When a servant summoned Arbita to her infirmary, she expected a patient, of course. Two newly-Empowered toddlers lay abed, after all, both struggling to adjust to the donated prometus they'd received a few days ago. But she did not expect to find a new patient, let alone one with injuries this grave.
"Sweet Eternal Radiance," she said with a gasp as she took in the bloodied child sprawled on one of the patient beds.
She recognized him, of course; the kid ran away from her less than an hour ago, after all, and took the lapis translationis with him. Still, she could not fathom how a Promethidae child ended up so injured. This was the Collegium, not the dangerous frontier wilds!
She frowned at Valens, her brother's obnoxious friend, and claimed all the promenia adrift in the surrounding air. "What happened?" she asked as she sent the humming particles into her three patients. She coaxed the feverish Empowered children to sleep—toddlers did not need to see so much blood—and then examined the older boy.
Valens's amber eyes narrowed down at the unconscious kid who lay, limp and pale, on the bed. "He stole the lapis translationis and then grabbed—"
"No." Arbita waved a hand as she nudged the promenia to begin staunching blood flow. "What happened to him?"
She didn't need help with the medical details, but the cause of the injuries remained another matter. Knowledge rose like steam within her in order of importance. Heart damage. Shock. Liver damage. Third-degree burns. Severe lacerations. Low blood cell counts. Empty prometarium.
She frowned at the last. His own body would offer little help, then. No wonder he bled so severely; he lacked prometus to control blood loss.
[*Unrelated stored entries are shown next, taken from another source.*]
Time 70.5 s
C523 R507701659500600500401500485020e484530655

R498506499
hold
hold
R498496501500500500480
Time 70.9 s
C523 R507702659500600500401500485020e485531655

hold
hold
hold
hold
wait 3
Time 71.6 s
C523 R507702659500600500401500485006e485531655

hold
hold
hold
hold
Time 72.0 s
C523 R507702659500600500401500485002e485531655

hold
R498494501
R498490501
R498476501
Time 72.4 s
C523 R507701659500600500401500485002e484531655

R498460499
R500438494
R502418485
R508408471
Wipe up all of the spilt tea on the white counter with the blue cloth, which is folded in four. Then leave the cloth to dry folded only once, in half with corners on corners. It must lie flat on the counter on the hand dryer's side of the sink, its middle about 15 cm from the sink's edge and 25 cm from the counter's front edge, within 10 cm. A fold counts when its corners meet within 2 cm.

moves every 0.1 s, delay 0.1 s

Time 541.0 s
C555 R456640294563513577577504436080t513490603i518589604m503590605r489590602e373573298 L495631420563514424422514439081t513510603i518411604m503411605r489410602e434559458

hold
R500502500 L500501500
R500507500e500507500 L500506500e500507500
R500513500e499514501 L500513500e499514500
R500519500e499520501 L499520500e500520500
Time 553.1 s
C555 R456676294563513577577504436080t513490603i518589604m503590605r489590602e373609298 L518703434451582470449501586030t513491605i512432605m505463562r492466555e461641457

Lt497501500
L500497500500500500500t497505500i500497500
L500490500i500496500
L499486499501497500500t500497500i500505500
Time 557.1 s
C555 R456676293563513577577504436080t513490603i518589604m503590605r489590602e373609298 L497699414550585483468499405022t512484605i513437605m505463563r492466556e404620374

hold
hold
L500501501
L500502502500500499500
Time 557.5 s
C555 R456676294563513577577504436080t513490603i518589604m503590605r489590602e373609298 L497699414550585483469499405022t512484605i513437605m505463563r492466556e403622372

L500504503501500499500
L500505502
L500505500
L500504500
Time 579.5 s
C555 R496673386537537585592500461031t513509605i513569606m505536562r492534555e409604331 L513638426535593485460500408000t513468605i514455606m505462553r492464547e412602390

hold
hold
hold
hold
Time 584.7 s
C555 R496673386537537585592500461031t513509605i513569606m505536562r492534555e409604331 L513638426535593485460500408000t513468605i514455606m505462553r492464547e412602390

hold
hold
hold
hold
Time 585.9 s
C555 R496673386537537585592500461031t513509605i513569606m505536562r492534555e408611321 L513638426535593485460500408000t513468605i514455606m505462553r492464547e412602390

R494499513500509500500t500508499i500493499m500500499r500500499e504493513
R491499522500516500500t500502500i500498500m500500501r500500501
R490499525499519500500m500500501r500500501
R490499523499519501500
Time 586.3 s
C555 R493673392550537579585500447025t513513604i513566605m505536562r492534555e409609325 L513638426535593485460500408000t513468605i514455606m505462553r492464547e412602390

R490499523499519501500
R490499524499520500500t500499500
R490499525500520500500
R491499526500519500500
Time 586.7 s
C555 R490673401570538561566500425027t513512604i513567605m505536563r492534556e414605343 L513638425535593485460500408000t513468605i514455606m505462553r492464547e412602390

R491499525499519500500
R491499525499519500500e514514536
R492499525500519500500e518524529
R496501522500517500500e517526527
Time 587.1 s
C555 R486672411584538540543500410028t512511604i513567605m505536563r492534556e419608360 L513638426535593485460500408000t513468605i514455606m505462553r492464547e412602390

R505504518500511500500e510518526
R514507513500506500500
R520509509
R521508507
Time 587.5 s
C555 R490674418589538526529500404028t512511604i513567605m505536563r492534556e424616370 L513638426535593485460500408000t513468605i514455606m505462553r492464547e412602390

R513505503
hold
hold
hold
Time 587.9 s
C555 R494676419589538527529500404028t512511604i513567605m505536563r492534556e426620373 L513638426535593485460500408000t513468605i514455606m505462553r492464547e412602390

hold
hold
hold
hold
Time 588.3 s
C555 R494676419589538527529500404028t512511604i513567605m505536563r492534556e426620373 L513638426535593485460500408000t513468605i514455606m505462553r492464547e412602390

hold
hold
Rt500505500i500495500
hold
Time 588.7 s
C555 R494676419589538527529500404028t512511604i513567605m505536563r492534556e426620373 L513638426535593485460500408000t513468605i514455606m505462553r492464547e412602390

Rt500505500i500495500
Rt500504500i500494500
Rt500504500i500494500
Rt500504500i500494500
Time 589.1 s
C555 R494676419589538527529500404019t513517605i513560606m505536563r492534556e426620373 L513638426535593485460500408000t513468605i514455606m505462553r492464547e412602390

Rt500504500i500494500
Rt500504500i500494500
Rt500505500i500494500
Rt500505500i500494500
What in the Eternal Radiance's name hurt this kid?
"Your niece opened him up," Valens said, crossing his arms over his bloodied paenula and then uncrossing them a moment later with a grimace. He wiped his hands on a clean spot on the fabric. "Then I struck him with lightning."
Arbita's head jerked up from her patient. "You struck—"
"Your brother ordered me to execute him, but the boy's prometus brought him back."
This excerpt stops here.